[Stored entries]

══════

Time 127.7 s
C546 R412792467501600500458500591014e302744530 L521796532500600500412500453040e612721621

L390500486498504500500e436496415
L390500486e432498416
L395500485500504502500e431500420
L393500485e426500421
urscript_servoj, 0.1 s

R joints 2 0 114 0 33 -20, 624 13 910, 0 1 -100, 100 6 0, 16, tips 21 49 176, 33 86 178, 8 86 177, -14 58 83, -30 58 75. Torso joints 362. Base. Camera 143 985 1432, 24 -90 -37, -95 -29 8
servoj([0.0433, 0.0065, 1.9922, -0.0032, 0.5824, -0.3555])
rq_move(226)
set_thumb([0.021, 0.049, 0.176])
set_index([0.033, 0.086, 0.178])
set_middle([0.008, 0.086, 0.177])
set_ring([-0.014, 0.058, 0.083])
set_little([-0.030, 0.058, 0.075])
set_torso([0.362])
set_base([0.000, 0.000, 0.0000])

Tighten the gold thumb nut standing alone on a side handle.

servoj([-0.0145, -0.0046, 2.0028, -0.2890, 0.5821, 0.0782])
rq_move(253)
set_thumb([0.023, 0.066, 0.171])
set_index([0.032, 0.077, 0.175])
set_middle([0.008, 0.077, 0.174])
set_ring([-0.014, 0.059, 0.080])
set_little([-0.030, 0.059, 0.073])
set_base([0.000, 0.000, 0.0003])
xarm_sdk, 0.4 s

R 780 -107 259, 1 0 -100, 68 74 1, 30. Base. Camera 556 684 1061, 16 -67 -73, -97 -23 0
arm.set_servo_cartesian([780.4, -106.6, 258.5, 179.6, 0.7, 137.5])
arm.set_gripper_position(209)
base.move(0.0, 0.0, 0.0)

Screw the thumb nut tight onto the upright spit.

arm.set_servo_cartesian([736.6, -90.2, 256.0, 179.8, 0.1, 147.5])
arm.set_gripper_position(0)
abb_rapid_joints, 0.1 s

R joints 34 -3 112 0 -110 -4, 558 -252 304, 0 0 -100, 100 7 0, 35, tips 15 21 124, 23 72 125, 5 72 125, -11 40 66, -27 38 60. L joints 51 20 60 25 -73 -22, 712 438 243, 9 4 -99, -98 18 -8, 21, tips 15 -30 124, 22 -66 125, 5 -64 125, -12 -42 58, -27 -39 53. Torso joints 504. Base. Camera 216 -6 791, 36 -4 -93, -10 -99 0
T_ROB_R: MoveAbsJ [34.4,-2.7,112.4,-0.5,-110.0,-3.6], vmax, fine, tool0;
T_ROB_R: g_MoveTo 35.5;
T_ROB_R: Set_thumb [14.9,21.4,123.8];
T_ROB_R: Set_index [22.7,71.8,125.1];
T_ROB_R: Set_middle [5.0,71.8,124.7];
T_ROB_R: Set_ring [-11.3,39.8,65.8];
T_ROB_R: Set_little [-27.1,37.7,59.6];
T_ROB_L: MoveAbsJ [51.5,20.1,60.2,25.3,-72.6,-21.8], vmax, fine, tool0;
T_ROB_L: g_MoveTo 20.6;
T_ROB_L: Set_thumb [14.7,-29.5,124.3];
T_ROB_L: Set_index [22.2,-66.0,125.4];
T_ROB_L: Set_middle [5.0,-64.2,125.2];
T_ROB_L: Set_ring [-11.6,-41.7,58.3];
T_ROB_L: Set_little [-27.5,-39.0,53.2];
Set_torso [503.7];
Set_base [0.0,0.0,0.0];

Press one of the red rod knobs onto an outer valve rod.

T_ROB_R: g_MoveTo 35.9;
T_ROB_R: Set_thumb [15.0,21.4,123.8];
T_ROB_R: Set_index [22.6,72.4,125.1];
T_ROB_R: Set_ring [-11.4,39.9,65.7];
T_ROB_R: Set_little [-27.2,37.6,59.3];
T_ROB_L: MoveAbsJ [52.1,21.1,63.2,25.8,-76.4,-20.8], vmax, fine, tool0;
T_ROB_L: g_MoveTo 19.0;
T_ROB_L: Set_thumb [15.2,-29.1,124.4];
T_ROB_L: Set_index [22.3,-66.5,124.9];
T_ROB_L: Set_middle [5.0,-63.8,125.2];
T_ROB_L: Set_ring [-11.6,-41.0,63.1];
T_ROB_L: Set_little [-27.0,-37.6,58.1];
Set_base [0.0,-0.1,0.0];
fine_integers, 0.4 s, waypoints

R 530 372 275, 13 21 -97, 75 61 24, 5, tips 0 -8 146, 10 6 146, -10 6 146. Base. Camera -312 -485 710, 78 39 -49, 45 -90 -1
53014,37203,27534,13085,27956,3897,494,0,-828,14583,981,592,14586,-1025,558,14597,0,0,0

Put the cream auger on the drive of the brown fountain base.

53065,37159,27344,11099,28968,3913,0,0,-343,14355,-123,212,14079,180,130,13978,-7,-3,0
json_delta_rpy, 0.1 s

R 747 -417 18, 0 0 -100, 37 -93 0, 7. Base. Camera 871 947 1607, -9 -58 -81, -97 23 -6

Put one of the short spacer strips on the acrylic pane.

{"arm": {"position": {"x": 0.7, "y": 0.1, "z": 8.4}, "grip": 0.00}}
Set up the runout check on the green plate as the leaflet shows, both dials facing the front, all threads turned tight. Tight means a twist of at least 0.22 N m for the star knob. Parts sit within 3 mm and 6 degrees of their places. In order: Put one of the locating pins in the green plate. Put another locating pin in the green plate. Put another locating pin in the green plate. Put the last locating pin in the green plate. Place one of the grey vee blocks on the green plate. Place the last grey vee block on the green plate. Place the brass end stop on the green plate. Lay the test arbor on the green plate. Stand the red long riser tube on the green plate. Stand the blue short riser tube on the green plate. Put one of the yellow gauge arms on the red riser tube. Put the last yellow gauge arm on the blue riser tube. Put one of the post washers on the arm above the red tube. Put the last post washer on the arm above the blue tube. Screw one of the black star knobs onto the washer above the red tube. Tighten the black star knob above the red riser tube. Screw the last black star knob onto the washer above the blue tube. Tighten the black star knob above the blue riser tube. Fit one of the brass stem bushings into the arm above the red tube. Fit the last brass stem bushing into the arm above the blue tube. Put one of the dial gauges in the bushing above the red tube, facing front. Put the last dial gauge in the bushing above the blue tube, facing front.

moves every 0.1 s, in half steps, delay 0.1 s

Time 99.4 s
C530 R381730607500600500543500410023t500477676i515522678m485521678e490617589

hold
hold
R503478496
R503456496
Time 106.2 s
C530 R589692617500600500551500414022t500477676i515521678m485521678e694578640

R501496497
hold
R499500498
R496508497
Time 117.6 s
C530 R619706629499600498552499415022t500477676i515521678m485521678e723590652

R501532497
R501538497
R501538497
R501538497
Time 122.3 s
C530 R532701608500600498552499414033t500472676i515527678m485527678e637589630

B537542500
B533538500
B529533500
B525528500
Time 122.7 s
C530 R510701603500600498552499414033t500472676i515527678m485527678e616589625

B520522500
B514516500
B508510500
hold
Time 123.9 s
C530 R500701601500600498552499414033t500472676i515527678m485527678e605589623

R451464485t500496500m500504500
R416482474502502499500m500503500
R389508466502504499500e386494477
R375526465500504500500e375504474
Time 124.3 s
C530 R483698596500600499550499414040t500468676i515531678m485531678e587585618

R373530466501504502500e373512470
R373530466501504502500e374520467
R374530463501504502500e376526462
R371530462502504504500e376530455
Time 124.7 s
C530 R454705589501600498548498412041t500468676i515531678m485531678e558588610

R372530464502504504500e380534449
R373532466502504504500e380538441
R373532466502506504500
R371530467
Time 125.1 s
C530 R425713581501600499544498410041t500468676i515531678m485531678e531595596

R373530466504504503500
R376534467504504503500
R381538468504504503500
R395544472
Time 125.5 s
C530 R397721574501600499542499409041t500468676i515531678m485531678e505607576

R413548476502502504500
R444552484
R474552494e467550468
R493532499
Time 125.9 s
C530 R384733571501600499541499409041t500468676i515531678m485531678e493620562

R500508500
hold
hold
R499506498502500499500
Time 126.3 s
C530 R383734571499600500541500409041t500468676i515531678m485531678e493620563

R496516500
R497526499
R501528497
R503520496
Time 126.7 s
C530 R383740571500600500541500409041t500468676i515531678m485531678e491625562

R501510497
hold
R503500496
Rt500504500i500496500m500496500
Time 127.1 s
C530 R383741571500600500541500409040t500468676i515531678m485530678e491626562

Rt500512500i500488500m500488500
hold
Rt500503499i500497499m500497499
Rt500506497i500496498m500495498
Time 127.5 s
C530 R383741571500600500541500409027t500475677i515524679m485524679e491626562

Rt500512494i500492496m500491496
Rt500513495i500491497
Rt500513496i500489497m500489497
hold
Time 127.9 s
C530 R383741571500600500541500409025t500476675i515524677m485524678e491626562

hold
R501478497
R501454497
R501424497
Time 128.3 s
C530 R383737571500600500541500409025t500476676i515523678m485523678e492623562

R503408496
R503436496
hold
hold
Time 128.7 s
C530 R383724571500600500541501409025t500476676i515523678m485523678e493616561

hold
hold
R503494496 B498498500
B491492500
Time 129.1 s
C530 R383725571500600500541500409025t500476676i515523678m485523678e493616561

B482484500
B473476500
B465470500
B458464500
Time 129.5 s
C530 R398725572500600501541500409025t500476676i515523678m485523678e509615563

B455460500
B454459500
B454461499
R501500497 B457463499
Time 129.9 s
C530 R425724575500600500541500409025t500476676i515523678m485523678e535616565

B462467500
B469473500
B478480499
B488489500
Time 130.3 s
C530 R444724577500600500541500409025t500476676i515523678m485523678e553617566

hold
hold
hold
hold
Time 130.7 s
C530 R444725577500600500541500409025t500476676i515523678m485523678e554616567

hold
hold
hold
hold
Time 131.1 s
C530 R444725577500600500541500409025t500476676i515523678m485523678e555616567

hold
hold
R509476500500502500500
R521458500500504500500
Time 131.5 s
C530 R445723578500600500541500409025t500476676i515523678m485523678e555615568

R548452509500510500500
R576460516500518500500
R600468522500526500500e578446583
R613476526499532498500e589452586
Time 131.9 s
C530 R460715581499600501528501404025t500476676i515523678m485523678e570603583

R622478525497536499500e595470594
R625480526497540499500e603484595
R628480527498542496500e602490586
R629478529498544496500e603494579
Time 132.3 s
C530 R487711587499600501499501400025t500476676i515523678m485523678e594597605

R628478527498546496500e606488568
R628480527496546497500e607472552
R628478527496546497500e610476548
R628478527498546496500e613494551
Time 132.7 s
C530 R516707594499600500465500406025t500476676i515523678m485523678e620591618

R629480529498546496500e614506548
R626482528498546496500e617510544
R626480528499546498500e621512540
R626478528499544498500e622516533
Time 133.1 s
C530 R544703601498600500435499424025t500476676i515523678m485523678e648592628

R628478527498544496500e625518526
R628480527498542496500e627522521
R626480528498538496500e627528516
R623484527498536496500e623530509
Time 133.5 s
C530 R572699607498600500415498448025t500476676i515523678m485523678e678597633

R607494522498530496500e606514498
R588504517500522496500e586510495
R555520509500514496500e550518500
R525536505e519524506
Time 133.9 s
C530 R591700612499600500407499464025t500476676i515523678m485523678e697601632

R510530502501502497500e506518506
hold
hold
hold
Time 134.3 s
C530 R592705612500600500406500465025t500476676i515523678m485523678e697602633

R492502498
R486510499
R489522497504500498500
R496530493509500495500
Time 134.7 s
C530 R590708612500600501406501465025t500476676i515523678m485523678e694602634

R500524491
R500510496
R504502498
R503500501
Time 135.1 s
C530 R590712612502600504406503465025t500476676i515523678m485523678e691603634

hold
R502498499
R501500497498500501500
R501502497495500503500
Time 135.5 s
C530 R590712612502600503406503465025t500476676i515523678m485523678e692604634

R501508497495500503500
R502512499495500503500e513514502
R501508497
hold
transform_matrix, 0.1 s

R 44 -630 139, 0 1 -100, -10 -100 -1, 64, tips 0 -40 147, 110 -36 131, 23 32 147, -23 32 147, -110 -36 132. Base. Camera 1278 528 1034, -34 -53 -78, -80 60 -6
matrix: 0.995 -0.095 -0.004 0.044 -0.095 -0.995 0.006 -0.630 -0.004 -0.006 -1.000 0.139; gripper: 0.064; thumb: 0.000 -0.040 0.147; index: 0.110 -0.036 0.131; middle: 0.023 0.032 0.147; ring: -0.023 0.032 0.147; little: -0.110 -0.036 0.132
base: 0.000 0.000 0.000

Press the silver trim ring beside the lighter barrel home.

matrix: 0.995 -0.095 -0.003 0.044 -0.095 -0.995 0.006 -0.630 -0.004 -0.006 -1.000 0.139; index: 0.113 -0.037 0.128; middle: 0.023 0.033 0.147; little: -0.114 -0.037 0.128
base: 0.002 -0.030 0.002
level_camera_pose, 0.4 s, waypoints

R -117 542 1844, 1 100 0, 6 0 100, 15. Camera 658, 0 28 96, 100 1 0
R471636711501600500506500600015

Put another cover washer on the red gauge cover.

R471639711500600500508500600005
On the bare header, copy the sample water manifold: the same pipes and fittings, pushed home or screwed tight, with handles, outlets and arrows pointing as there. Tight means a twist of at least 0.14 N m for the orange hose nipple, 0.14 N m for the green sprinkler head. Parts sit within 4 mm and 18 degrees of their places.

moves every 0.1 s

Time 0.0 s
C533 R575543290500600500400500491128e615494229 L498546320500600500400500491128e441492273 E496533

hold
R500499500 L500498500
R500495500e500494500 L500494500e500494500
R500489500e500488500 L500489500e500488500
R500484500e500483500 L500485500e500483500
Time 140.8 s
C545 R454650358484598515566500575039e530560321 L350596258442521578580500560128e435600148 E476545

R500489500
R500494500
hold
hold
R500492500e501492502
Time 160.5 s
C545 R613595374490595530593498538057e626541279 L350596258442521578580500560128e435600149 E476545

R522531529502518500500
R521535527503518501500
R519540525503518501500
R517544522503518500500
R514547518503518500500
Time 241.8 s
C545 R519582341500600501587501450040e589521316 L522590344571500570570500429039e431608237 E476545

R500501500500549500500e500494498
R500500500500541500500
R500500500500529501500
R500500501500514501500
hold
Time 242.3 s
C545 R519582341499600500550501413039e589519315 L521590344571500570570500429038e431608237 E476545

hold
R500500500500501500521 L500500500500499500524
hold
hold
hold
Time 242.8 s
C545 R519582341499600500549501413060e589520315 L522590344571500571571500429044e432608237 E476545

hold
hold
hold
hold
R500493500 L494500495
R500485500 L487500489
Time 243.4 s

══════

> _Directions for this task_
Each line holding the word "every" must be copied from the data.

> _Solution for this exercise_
moves every 0.1 s, in half steps, delay 0.1 s
moves every 0.1 s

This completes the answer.